Solar System Research
- Discipline: Astronomy
- Language: English
- Edited by: Oleg I. Korablev (ru)

Publication details
- History: 1967–present (Russian) 2000–present (English)
- Publisher: Springer Science+Business Media
- Frequency: 8/year
- Impact factor: 0.706 (2020)

Standard abbreviations
- ISO 4: Sol. Syst. Res.

Indexing
- ISSN: 0038-0946 (print) 1608-3423 (web)

Links
- Journal homepage; Online archive;

= Solar System Research =

Solar System Research is a peer-reviewed scientific journal which focuses on objects in the Solar System. The journal is published by Nauka through Springer Science+Business Media. It is the English version of the Russian publication Astronomicheskii Vestnik (Астрономический вестник), which was first published in 1967. The English version started in 2000 with Volume 34.
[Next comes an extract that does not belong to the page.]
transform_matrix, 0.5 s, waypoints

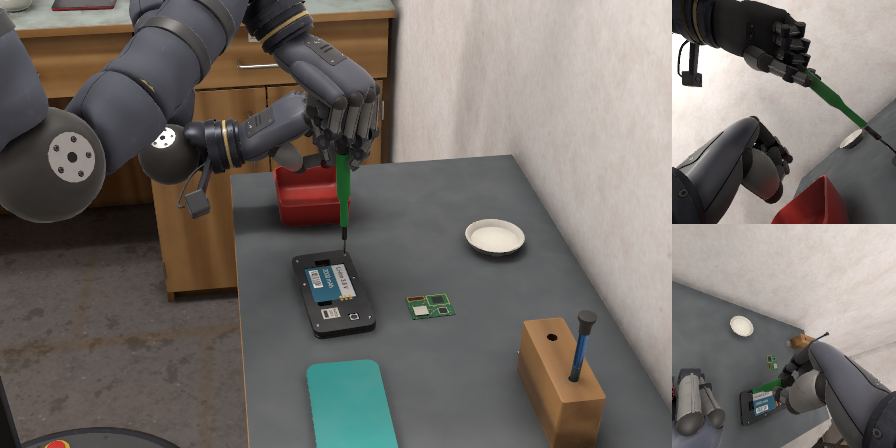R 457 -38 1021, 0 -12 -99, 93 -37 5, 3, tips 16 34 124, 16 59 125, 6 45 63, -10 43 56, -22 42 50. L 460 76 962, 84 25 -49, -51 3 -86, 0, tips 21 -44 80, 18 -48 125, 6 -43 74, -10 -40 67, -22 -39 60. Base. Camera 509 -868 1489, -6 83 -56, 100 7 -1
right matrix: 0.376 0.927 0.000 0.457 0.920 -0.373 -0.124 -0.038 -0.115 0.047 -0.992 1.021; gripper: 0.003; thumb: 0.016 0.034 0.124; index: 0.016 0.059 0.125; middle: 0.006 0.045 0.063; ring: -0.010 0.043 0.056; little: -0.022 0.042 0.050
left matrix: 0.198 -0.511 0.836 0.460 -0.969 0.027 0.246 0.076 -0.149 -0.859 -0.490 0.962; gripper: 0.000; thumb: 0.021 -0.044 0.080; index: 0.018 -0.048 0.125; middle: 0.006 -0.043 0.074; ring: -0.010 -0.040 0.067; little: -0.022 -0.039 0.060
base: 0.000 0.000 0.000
==Abstracting and indexing==
The journal is abstracted and indexed in the following databases:

- Academic OneFile
- Academic Search
- Astrophysics Data System
- CSA databases
- Chemical Abstracts Service
- Chemical and Earth Sciences
- Current Contents/Physical
- EBSCO databases
- INIS Atomindex
- Inspec
- International Bibliography of Periodical Literature
- Scopus
- Science Citation Index Expanded

According to Journal Citation Reports, the journal has a 2020 impact factor of 0.706.